Special Reports

How Incessant Cooking Gas Hikes Are Making Life Unlivable For Average Nigerians

 

Nigerian households are facing renewed financial strain as the price of Liquefied Petroleum Gas (LPG), commonly known as cooking gas, has spiked sharply across major cities. Retail prices have surged to between ₦1,800 and ₦2,000 per kilogram, up from a previous average rate of ₦1,300 per kg.

 

According to market reports, this price hike has driven the cost of refilling a 12.5kg cooking gas cylinder to between ₦22,500 and ₦25,000 at depots and retail stations. This steep increase compounds existing economic pressures on consumers who are already dealing with high food prices, transportation costs, and general inflation.

 

Gas dealers and industry marketers have attributed the sharp price increase to several critical operational factors, including:

Acute supply shortages nationwide.

Rising depot prices, forcing retailers to adjust rates to cover operating costs.

Logistical issues and escalating operational challenges.

Depot costs have surged to between ₦25.2 million and ₦26.2 million per 20 metric tonnes, forcing retailers to pass these higher expenses down to consumers. This is the grim reality on the ground, yet the Federal Government of Nigeria appears unperturbed.

The kitchen used to be a place of nourishment. Today, for millions of ordinary Nigerians, it is a source of daily anxiety. The recent, relentless spike in the price of LPG has evolved from a market inconvenience into a full-blown humanitarian crisis.

As prices soar beyond the reach of the average citizen, the country’s most vulnerable populations are bearing the brunt of a harsh economic reality, which is further exacerbated by a federal government that appears either unable or unwilling to arrest the slide.

For poor and middle-class households, cooking gas is no longer a basic utility; it is a luxury. Refilling a standard 12.5kg cylinder now requires a significant portion of the monthly minimum wage. In a country where food inflation is already at historic highs, this energy crisis forces families into impossible choices. When the cost of fuel matches or exceeds the cost of ingredients, a family cannot eat.

Desperate families are reverting to charcoal, kerosene, and firewood. Cooking with dirty biomass fuels inside poorly ventilated homes is the equivalent of smoking packs of cigarettes daily. It directly causes respiratory illnesses, heart disease, and eye damage, disproportionately affecting women and young children.

It is an undeniable truth that energy poverty feeds economic poverty. When a massive chunk of a worker’s daily income is swallowed up just to boil water or cook a meal, nothing is left for healthcare, education, or savings.

Furthermore, the mass return to firewood accelerates deforestation. Forests are being stripped bare to meet the sudden surge in demand for charcoal, worsening soil erosion and undermining the nation’s climate commitments.

Small-scale food vendors—the “Mama Puts” who feed millions of urban labourers—are also facing closure. They cannot absorb the gas hikes, and raising their prices risks losing their poverty-stricken customer base.

A Chronicle of Inaction by the Federal Government of Nigeria

The current administration’s handling of this crisis exposes a profound disconnect between state policy and the lived experience of its citizens. While officials offer generic promises of future relief, their actions—and lack thereof—tell a story of systematic policy failure.
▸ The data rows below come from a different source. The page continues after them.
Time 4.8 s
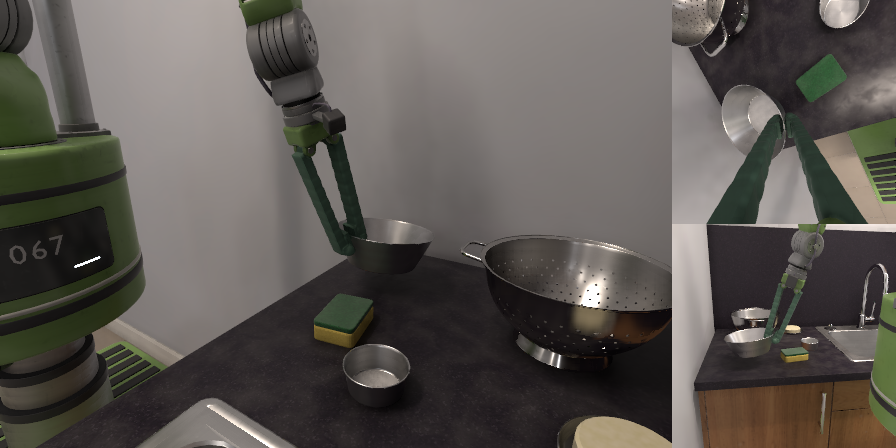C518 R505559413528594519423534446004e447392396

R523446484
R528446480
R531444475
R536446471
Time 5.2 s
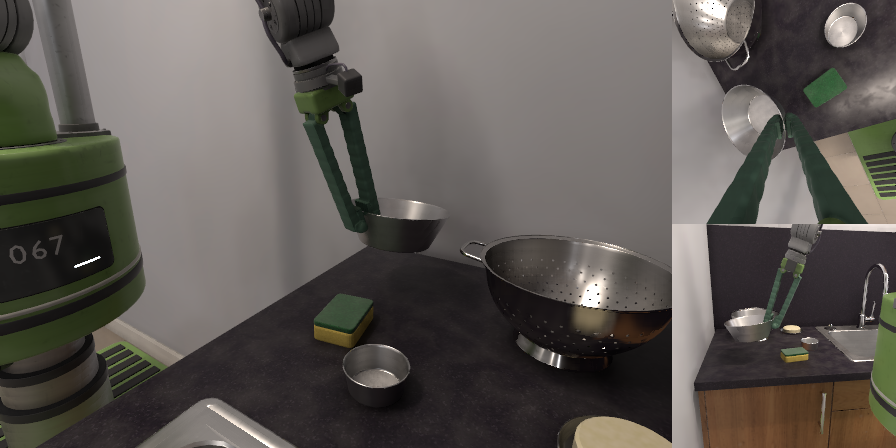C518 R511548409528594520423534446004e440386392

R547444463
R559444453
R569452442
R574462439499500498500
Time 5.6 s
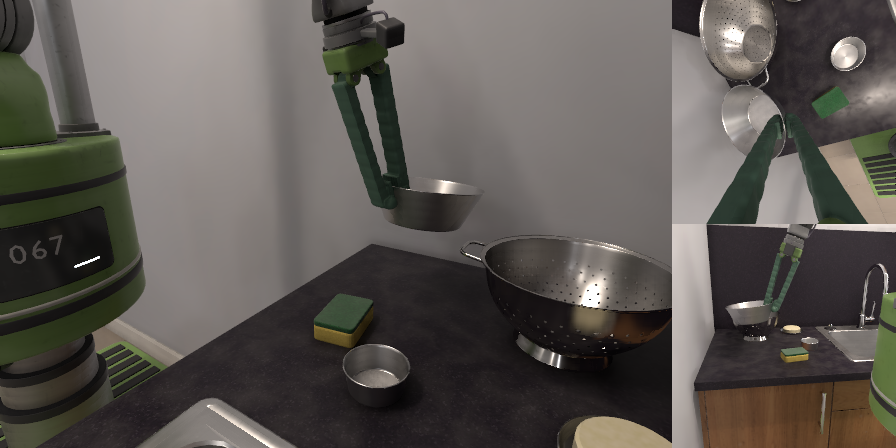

Despite Nigeria boasting some of the largest natural gas reserves in the world, the domestic market remains hostage to supply bottlenecks, arbitrary pricing, and inadequate local distribution networks. The government has failed to dismantle the logistical monopolies that keep prices artificially high.

Additionally, the government’s flip-flop policy on Value Added Tax (VAT) and import duties for LPG equipment has injected instability into the market, as importers pass these erratic costs directly down to the consumer.

Why local producers are allowed to price domestic gas based on international export rates is difficult to understand. It is unrealistic and stands as an unpardonable act of wickedness toward the citizenry.

Worse still, the federal government has failed to enforce a sustainable domestic supply obligation that prioritizes the survival of its own citizens over foreign-exchange earnings.

Programmes aimed at distributing free gas cylinders or subsidizing clean cooking conversion have largely degenerated into empty political rhetoric. These interventions reach only a fraction of the population while the vast majority are left to burn in silence.

Every responsible government’s primary duty is the welfare of its people. To fix this ugly trend, the federal government must move past press releases and implement immediate structural changes:

Enforce strict domestic quotas on gas producers to ensure the local market is saturated before any product is exported.

Permanently remove all taxes and tariffs on LPG and clean cooking accessories.

Subsidize gas directly for low-income households through verifiable social register networks.